[Alexander Wolraad Diderik van Hugenpoth]
HUGENPOTH (Alexander Wolraad Diderik van), heer tot Aerd, ambtsjonker van Over-Betuwe. In 1804 advokaat en wethouder te Arnhem zijnde, werd hij door koning Lodewijk benoemd tot minister van justitie en bleef in die betrekking werkzaam tot den tijd der vereeniging van ons rijk met Frankrijk, toen hem de betrekking van een der presidenten van het hoog geregtshof te 's Hage werd opgedragen, in welke functie hij een geruimen tijd werkzaam bleef, tot hij op zijn verzoek, eervol ontslagen, zijne laatste levensjaren op zijn landgoed Aerdt, bij Arnhem, ging doorbrengen, waar hij 15 Augustus 1859 in den ouderdom van 80 jaren overleed.

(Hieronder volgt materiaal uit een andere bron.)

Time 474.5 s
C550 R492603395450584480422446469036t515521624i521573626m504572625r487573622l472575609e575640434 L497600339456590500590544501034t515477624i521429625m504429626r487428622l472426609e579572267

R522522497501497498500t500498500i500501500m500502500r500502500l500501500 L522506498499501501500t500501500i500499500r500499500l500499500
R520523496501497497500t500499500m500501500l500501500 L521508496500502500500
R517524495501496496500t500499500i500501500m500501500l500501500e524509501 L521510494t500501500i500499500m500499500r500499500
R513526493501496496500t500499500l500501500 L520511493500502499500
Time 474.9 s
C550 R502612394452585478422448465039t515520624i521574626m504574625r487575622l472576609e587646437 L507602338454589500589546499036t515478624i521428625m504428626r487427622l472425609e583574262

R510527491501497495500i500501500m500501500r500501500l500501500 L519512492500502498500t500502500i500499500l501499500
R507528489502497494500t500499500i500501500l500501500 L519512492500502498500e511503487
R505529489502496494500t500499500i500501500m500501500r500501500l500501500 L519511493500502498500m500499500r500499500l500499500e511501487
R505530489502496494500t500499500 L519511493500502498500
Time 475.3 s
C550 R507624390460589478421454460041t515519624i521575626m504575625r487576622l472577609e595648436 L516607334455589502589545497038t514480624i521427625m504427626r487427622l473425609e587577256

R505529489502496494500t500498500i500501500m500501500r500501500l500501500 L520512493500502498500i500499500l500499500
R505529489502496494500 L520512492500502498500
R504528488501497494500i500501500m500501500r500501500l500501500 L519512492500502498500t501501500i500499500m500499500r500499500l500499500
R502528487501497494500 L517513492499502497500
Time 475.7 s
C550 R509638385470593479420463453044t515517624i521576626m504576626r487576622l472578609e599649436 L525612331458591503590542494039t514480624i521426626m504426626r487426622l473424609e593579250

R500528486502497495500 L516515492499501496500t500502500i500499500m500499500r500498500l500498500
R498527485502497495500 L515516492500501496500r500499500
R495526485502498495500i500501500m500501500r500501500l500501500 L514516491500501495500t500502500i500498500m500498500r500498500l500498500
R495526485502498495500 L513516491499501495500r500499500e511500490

Hij was kommandeur van den Nederlandsche Leeuw en huwde met Constantia van Camstra, die kinderloos stierf In een tweede huwelijk met Johanna Louisa van Doetichem, verwekte hij zes kinderen, 2 zonen en 4 dochters. Deze laatste zijn ongehuwd gestorven; van de twee zonen Antonius Cornelis Vinus Haverius en Godefridus Franciscus Antonius Henricus Cornelis bestaan afstammelingen.
Zie Navorscher, D. V. bl. 295, D. VI., bl. 87; N. Rott Cour. 18 Aug. 1859.